Most of us can name some well-known franchises off the top of our heads—McDonald’s, Subway, Dunkin’ Donuts—but do you really understand what is franchising?

What is franchising?

Franchising is a business model. While we tend to think of fast food restaurants when we think about franchising, businesses of all kinds grow based on the franchise model. Consider your local strip mall. It might include a karate studio, a hair salon, a children’s tutoring service and a dry cleaner. All of those businesses are likely franchises. Customers like franchises because they know that whether they are in Chicago or San Diego, the product or service provided by XYZ franchise will be consistent. Consistence builds consumer confidence.

Franchisors sell the right to market a brand along with systems and procedures to ensure a consistent product or service to individuals in order to grow market share. The franchisee invests in the franchise, and in return receives support from the franchisor, gains access to suppliers, and earns the right to operate a business marketing a recognizable brand. The agreement between franchisor and franchisee ensures business growth for the former and drives customers to the latter.

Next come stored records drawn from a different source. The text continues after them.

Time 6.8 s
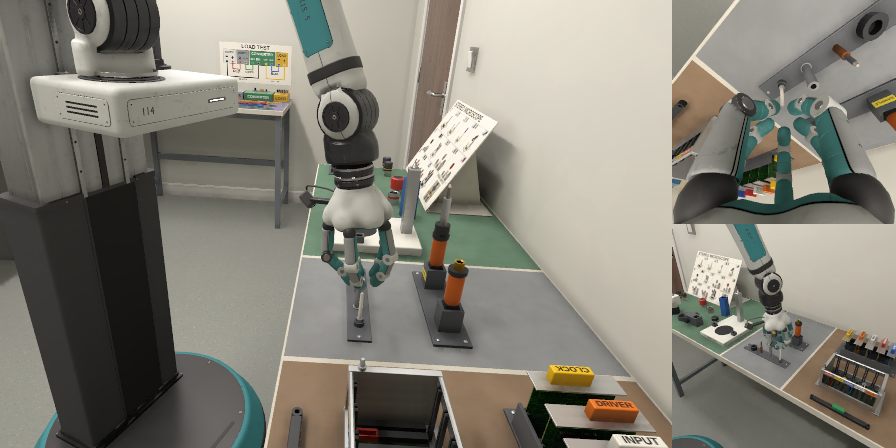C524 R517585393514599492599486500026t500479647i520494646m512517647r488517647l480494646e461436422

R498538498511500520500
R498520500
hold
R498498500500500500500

The advantages of franchising are many. In most cases, the franchisee will earn the right to market an established brand with an existing customer base. When a franchisee sets up shop, he benefits from the name recognition that creates interest in the new business. Franchises become successful by establishing proven, repeatable systems for running the business. The franchisee benefits from a roadmap for running the new business that might include procurement strategies, marketing plans and training. Compared to an independent startup, franchises can truly be turn-key businesses.